Kesimpulan kami, vendor sebaiknya jangan segan untuk mengeluarkan biaya extra untuk hal sekecil ini, karena akan berdampak luar biasa pada hasil akhir. Oleh sebab itulah, di sini fungsi seorang koordinator lapangan menjadi teramat penting.

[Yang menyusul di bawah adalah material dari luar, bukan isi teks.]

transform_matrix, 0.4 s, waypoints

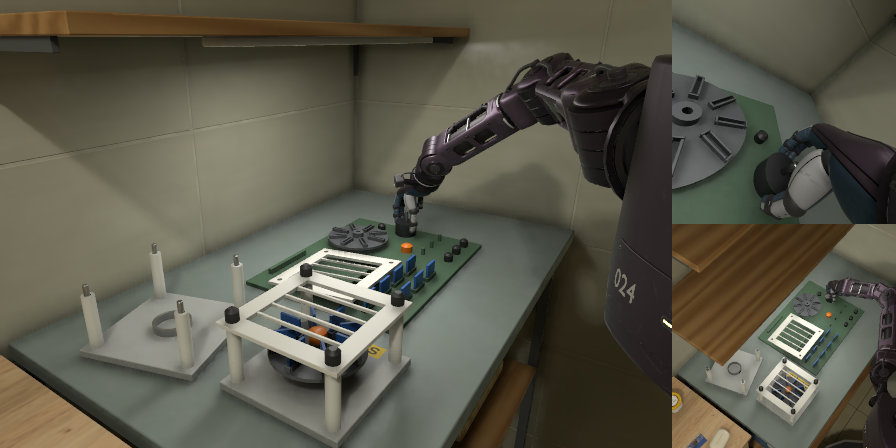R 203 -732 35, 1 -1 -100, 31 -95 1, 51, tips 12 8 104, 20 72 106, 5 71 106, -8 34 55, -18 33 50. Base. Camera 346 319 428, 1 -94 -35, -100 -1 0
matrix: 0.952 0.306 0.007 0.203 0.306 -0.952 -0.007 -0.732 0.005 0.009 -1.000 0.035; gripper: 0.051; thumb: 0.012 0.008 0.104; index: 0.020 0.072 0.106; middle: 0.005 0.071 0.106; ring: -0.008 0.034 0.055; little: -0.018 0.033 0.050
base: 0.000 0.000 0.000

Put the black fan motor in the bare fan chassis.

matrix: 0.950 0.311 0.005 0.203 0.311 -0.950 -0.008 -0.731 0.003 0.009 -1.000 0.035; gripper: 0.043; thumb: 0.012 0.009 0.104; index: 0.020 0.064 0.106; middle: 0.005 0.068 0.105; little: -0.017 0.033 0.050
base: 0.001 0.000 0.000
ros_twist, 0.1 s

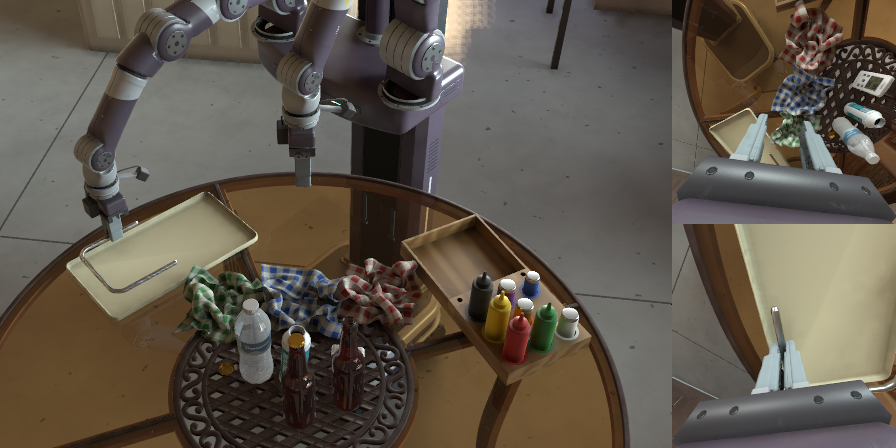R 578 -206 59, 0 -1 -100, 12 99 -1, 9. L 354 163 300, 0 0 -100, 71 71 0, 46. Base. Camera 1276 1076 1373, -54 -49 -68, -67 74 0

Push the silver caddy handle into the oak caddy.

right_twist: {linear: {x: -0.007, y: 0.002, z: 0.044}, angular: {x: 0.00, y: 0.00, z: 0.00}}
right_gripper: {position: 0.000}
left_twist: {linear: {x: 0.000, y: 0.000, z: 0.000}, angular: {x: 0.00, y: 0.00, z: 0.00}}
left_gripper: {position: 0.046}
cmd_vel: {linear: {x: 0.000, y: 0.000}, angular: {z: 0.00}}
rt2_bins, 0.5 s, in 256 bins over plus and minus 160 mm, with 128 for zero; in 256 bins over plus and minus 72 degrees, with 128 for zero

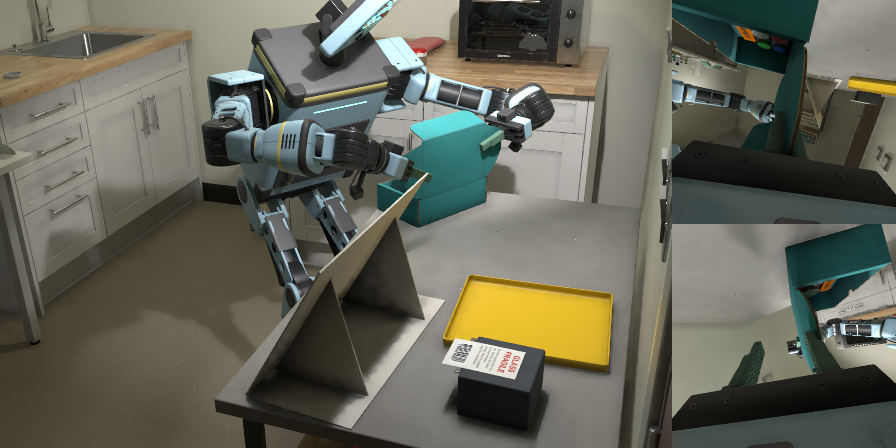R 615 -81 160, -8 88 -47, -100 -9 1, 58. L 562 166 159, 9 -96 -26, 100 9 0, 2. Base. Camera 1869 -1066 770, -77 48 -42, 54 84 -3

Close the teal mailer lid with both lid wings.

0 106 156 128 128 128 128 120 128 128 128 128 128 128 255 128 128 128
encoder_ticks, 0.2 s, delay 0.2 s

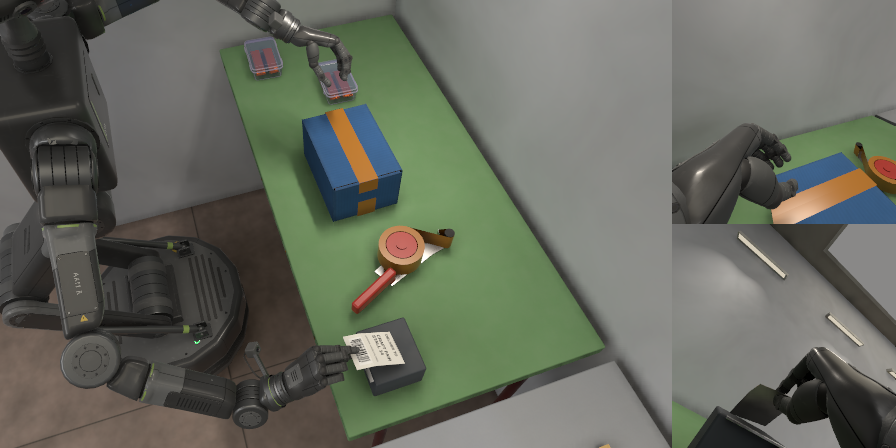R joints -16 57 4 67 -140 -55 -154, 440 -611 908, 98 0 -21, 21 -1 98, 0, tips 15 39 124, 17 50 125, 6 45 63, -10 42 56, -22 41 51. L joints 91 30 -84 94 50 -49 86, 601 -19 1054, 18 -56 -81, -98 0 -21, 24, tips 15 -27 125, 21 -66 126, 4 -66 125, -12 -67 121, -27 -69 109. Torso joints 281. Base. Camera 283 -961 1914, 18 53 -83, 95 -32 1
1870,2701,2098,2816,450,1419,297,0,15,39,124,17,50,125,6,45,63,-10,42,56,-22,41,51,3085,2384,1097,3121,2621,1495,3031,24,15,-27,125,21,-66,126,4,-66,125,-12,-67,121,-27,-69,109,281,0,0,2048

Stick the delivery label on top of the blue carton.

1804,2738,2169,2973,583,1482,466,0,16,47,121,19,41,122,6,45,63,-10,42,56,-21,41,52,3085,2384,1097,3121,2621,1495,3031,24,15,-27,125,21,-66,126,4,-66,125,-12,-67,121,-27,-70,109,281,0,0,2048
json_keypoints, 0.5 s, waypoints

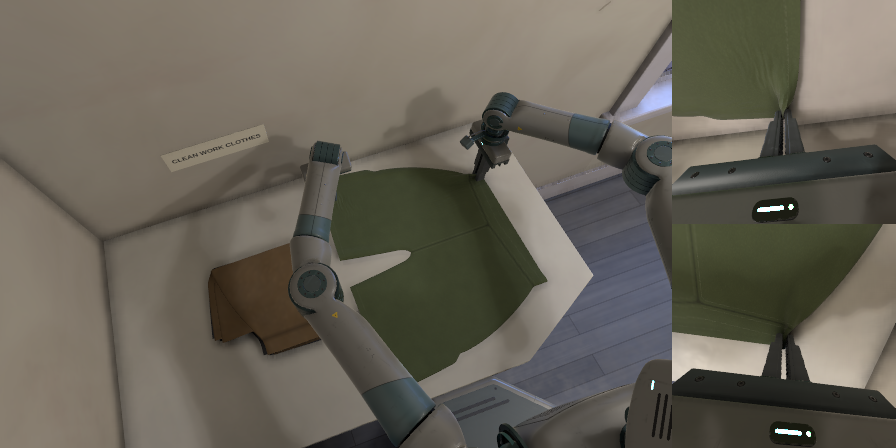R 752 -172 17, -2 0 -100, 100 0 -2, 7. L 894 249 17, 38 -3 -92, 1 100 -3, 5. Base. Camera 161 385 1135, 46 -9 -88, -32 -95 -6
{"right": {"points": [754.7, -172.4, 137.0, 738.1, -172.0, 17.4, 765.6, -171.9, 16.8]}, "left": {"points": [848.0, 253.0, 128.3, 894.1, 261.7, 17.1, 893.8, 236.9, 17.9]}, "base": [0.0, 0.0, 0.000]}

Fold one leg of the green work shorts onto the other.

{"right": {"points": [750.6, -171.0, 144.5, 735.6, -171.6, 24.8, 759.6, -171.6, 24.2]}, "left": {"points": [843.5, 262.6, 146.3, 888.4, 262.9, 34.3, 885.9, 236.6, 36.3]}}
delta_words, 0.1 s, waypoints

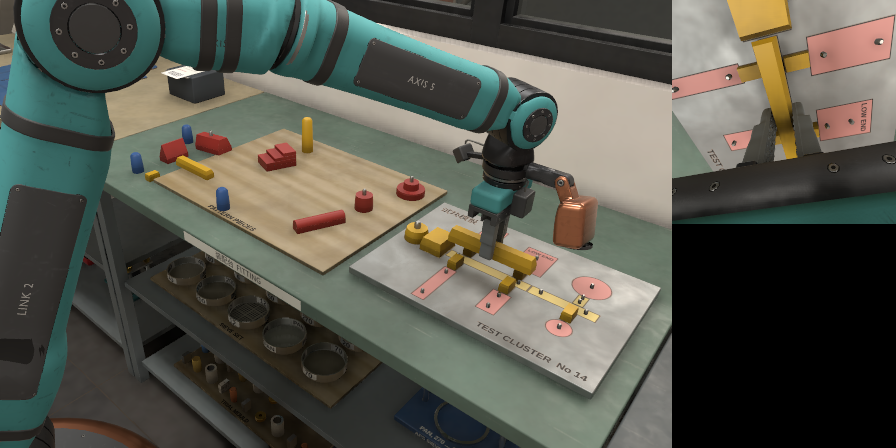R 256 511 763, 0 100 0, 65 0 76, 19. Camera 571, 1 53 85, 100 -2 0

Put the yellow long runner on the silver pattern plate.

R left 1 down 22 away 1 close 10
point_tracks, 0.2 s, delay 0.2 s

10. Lemahnya Pengawasan dan Pencatatan Progres Pekerjaan
Penyebab terakhir adalah lemahnya pengawasan dan pencatatan mengenai progres pekerjaan. Ini biasa terjadi pada vendor baru
dengan jumlah SDM yang minim. Akibatnya, satu orang memegang jabatan
rangkap, bisa dua bahkan tiga, yaitu sebagai teknisi, supervisor
sekaligus juga sebagai koordinator. Fenomena one man show ini
menyebabkan lemahnya kendali di lapangan, sebab bagaimana mungkin
pekerjaan yang sifatnya berbeda bisa dilakukan oleh satu orang? Tugas
Teknisi (installer) adalah menarik kabel dan memasang unit, tugas
Supervisor adalah memastikan agar teknisi bekerja sesuai dengan desain,
sedangkan Koordinator bertanggungjawab atas kelancaran peralatan dan
material penunjang. Sedikit sekali orang yang bisa melakukan three in one ini
sekaligus, sehingga tidak heran jika kami memasukkannya ke dalam faktor
penyebab kegagalan satu proyek. Saran kami, fokuskanlah setiap
pekerjaan kepada satu orang yang benar-benar cakap dalam
melaksanakannya.
Penutup
Apa yang telah kami paparkan di atas, semuanya merupakan fenomena yang bisa menimpa siapa saja, baik vendor skala besar, menengah maupun kecil. Perbedaannya hanya terletak pada point mana dan dengan intensitas yang bagaimana. Jika kita menginginkan proyek instalasi Alarm dan CCTV
kita berakhir baik, maka seyogianyalah ke-10 faktor tersebut diwaspadai
sejak awal. Walaupun umpamanya saja dari yang sepuluh itu, hanya ada
satu aspek yang menimpa, maka "sinyal-sinyal kegagalan" sudah ada di
depan mata. Believe it or not?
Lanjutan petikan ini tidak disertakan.